You know what else I got along with some attention and validation? McSweeney’s deposited a whopping $15 into my PayPal account. I’ve finally made it, ma.

***

Richard Wright has a wonderful quote about writing at the end of his memoir Black Boy. I’m sure I’ve mentioned it in previous blogs. Here is what Wright is resolved to do by the end of his book:

I would hurl words into the darkness and wait for an echo, and if an echo sounded, no matter how faintly, I would send other words to tell, to march, to fight, to create a sense of the hunger for life that gnaws in us all.

Richard Wright, Black Boy

C’mon. That’s too good. Before this passage, Wright writes about giving up any hope for fame and fortune as a writer. He writes about giving up the idea of creating artistic perfection (he calls it unity) in his writing. Instead, he resigns himself to the messy work of hurling words into the darkness. And ends up with Black Boy, one of the best pieces of writing I’ve ever read.
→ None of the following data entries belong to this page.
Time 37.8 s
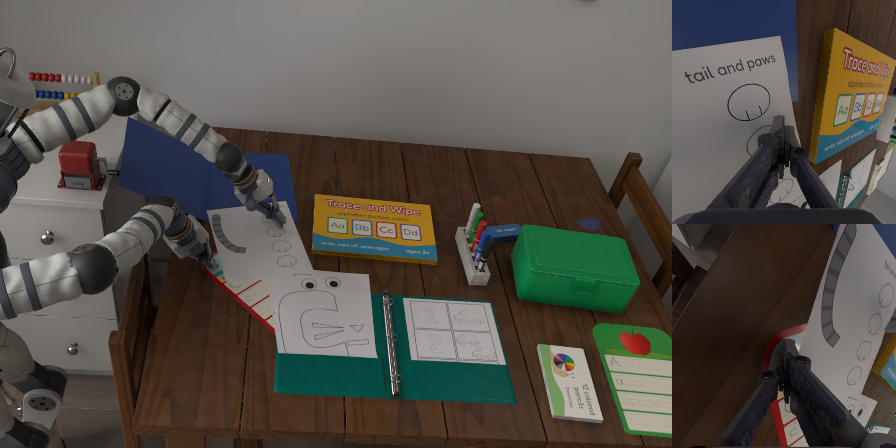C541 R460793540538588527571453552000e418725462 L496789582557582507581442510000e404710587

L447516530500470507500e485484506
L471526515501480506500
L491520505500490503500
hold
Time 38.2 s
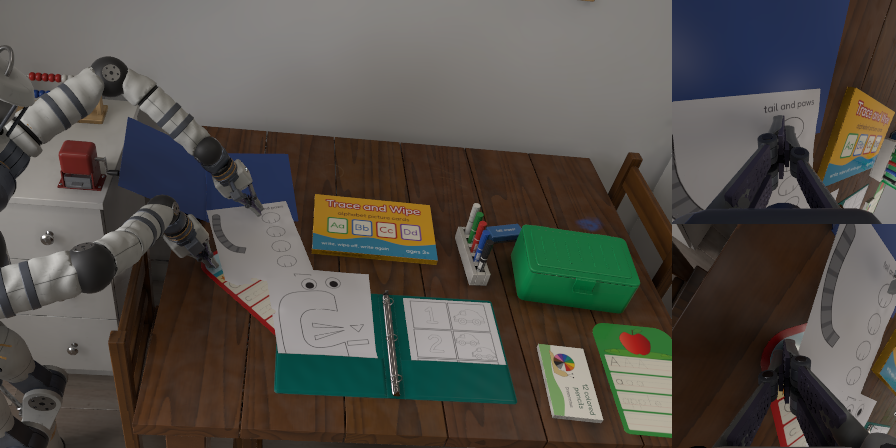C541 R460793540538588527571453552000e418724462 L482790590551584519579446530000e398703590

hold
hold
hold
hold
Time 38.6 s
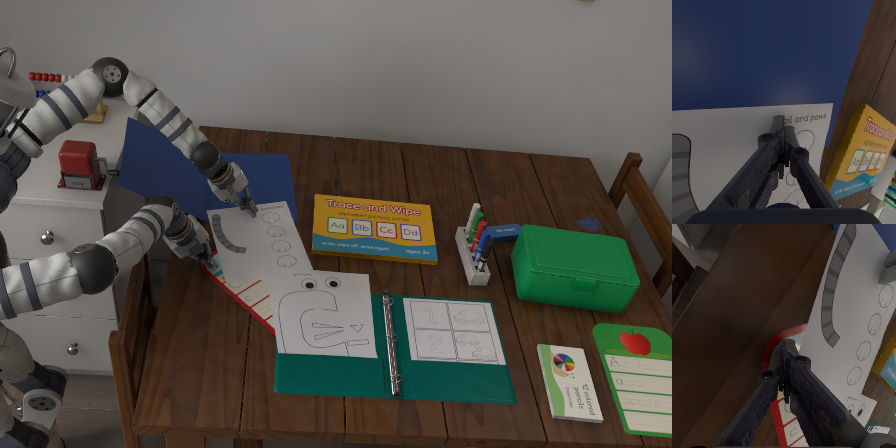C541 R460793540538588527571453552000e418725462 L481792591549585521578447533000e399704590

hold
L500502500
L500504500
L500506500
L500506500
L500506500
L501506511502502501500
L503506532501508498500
Yes, publishing that short piece in McSweeney’s felt like a faint echo. Somewhere other people saw the writing I’ve been doing with Ben and, hopefully, they laughed. Kurt Vonnegut wrote that he intended for his writing to be like Tylenol. He hoped, long after he was dead, that his words would still make people laugh and, in so laughing, feel better about things. I’ve always liked that idea. And I hope the McSweeney’s piece made somebody somewhere laugh. Especially teachers as they prepare for this impossible fall. But really, regardless of the number of shares on Facebook, I’ve already resigned myself to hurling words into the darkness. Not so much for attention and validation – though I admit that faint echo felt nice last week – but because it seems like I have to. That sense of the hunger for life that Richard Wright wrote about? It gnaws in me. And writing seems a way to express or grapple with or laugh about the enormity of being alive.

Something like that.

***

Will I let all this fame and fortune go to my head? I hate to say it, but the $15 is already spent. Make it rain, baby. And I don’t even want to mention my friend Ben. He was a loose cannon to begin with. I bet his $15 was gone before it even arrived. On nefarious pursuits. Or tuition. He just started graduate school. All of that assumes he figured out how to create a PayPal account. I’m not sure he did.

So I don’t know. It was fun to get a story in McSweeney’s. And I’ll keep writing because that’s what I do. And hopefully I’ll get a little echo now and then. But I’ll keep going regardless.